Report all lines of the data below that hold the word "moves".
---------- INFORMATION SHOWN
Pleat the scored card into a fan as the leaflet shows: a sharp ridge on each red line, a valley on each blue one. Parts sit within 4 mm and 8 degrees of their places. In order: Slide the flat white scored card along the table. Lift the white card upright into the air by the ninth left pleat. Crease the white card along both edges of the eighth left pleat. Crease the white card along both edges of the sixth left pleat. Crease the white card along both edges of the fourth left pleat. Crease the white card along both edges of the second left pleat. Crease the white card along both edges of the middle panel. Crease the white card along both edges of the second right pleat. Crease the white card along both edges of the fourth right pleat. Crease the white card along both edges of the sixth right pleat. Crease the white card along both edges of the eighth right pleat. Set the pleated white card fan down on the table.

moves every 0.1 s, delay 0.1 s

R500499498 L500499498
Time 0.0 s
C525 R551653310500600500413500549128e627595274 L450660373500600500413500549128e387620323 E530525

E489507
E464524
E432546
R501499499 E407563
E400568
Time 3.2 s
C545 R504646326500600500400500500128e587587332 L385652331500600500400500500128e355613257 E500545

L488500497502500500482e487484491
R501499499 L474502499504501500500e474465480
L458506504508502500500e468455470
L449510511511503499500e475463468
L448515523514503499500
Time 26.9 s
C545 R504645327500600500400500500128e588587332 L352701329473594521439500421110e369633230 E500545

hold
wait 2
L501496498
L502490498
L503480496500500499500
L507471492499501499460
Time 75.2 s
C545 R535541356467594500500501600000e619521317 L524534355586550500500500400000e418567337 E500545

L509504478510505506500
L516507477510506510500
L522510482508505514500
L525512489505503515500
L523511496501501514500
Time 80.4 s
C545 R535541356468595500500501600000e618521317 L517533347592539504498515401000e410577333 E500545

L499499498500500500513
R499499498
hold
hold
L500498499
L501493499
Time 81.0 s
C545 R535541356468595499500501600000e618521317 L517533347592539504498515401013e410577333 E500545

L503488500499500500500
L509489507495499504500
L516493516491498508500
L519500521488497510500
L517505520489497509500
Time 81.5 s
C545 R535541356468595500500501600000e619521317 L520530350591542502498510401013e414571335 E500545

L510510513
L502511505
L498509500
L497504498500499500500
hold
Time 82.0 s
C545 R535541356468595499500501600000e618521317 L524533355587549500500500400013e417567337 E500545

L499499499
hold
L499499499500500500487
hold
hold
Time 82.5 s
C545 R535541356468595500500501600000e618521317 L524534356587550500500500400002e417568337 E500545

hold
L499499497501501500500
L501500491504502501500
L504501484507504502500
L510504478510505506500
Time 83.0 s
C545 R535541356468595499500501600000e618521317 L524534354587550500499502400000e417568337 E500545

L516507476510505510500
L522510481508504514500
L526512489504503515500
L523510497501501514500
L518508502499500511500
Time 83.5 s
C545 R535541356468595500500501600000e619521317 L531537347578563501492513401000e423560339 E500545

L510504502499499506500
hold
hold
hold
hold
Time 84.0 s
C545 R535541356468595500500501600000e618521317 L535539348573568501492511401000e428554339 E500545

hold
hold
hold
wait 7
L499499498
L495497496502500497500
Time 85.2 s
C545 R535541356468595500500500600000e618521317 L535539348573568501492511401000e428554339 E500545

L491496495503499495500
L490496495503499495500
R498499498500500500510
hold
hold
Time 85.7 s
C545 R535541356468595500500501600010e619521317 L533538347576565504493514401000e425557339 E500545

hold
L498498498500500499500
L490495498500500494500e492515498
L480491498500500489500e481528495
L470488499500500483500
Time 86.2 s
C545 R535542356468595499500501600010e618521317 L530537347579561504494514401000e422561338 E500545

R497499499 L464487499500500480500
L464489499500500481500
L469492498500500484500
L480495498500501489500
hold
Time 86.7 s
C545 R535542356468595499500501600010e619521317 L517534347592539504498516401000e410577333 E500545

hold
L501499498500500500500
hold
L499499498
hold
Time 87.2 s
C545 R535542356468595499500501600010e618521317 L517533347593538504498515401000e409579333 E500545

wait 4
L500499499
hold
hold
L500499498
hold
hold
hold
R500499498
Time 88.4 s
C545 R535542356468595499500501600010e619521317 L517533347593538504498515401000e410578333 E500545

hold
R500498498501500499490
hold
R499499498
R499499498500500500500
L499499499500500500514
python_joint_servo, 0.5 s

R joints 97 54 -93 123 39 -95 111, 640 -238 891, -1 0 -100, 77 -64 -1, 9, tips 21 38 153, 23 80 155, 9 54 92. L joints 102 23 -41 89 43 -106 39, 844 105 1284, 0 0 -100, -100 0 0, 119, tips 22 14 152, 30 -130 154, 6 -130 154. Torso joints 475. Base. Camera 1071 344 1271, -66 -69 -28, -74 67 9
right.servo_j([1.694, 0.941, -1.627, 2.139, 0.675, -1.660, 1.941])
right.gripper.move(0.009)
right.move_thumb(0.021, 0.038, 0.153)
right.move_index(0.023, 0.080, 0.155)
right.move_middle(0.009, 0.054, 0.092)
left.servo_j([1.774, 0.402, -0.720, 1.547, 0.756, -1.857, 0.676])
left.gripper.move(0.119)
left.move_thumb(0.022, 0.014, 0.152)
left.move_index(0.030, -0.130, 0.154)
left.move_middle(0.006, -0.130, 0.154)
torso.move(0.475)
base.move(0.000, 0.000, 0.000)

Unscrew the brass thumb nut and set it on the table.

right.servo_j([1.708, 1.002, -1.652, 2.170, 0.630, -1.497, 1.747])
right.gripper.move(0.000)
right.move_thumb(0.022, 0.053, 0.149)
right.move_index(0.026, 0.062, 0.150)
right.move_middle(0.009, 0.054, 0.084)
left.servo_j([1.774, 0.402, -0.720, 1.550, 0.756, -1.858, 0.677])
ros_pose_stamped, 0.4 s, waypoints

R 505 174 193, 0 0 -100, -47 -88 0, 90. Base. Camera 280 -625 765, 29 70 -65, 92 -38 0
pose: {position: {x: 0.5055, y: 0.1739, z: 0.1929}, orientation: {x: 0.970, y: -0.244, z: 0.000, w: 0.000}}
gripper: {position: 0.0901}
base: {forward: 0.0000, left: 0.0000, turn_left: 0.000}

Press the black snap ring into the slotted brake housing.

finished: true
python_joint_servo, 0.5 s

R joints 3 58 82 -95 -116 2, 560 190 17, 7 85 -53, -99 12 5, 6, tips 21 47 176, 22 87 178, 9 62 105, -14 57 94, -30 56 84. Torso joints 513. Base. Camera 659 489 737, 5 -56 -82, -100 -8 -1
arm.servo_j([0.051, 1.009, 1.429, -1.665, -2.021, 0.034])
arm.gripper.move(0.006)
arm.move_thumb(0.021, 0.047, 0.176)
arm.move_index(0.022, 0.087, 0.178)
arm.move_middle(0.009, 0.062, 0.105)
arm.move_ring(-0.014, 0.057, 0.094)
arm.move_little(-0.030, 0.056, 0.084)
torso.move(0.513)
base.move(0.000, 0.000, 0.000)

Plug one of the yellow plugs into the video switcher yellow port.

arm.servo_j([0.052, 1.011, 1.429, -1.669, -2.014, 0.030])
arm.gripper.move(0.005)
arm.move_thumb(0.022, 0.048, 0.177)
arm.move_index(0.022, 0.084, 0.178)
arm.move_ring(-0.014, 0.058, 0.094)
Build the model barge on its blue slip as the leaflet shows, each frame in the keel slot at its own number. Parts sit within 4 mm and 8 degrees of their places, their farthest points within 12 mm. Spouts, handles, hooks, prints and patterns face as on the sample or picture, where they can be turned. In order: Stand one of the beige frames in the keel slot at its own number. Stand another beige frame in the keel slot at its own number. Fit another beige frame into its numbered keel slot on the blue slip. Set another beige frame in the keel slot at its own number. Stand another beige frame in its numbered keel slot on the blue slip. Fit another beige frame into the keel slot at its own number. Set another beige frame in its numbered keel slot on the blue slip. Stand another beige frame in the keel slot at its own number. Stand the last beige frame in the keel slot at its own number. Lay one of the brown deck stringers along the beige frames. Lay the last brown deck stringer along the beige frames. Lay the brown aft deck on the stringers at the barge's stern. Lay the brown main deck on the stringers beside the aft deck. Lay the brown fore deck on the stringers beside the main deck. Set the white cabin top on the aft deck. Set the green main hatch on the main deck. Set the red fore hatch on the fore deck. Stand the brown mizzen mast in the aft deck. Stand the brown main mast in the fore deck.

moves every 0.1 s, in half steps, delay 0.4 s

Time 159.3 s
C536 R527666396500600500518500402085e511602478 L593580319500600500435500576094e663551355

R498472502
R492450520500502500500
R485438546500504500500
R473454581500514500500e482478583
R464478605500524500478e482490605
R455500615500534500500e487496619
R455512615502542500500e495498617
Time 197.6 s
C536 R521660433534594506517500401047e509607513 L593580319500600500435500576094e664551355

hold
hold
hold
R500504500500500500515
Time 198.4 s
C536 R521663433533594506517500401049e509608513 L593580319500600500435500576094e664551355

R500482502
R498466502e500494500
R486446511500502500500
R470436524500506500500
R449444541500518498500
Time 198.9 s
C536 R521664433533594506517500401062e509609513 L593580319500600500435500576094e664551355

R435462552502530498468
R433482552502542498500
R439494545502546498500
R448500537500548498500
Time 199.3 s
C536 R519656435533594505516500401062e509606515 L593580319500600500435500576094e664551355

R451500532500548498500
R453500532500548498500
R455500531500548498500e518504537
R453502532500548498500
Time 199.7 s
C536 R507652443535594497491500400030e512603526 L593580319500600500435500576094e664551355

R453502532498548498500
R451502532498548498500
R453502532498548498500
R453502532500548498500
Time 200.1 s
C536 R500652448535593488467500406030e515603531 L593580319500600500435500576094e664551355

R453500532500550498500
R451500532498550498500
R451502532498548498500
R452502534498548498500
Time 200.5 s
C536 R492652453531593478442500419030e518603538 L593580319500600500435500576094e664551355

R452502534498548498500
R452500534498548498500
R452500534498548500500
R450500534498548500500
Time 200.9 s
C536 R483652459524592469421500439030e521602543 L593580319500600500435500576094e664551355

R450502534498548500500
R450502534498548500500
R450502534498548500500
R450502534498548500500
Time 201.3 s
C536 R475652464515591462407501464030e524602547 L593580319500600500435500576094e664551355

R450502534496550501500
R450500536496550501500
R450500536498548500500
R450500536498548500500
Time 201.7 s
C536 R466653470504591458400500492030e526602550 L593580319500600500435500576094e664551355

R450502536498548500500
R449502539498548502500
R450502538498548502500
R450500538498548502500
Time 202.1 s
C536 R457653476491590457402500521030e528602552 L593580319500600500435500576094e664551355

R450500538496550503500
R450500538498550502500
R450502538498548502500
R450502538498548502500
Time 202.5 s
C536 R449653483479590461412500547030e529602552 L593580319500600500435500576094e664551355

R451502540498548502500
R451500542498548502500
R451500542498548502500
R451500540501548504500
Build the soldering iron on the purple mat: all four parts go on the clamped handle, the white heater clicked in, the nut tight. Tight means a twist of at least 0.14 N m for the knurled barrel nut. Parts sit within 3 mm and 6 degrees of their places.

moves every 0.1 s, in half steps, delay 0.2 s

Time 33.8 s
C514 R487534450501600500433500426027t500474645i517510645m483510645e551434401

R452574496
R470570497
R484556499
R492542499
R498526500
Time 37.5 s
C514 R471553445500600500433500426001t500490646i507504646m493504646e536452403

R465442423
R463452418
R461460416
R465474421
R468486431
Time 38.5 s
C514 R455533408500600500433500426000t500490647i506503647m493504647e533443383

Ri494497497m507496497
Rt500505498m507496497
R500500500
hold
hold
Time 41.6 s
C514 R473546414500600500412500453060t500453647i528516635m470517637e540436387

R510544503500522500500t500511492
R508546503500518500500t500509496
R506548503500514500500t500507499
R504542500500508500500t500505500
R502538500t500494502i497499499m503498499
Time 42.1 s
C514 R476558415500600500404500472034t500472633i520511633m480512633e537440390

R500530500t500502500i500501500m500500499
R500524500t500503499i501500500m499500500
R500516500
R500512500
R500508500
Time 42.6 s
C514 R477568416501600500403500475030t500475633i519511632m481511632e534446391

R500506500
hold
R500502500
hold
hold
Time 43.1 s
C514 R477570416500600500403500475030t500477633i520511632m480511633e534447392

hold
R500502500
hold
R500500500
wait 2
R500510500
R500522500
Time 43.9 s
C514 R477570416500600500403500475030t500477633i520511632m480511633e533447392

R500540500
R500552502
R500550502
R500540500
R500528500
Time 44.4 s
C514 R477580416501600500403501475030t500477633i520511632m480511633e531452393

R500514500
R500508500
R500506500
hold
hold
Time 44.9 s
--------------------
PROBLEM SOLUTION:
moves every 0.1 s, delay 0.1 s
moves every 0.1 s, in half steps, delay 0.4 s
moves every 0.1 s, in half steps, delay 0.2 s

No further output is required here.